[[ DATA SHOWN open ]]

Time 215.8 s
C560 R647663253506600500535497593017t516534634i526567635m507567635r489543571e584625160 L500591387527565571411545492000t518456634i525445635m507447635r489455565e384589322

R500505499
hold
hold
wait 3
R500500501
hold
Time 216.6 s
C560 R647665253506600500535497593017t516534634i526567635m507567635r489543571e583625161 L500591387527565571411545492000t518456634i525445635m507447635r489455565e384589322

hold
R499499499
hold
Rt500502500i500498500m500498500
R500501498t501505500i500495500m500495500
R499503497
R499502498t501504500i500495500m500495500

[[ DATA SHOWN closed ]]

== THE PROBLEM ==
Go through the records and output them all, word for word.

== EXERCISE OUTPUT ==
Time 215.8 s
C560 R647663253506600500535497593017t516534634i526567635m507567635r489543571e584625160 L500591387527565571411545492000t518456634i525445635m507447635r489455565e384589322

R500505499
hold
hold
wait 3
R500500501
hold
Time 216.6 s
C560 R647665253506600500535497593017t516534634i526567635m507567635r489543571e583625161 L500591387527565571411545492000t518456634i525445635m507447635r489455565e384589322

hold
R499499499
hold
Rt500502500i500498500m500498500
R500501498t501505500i500495500m500495500
R499503497
R499502498t501504500i500495500m500495500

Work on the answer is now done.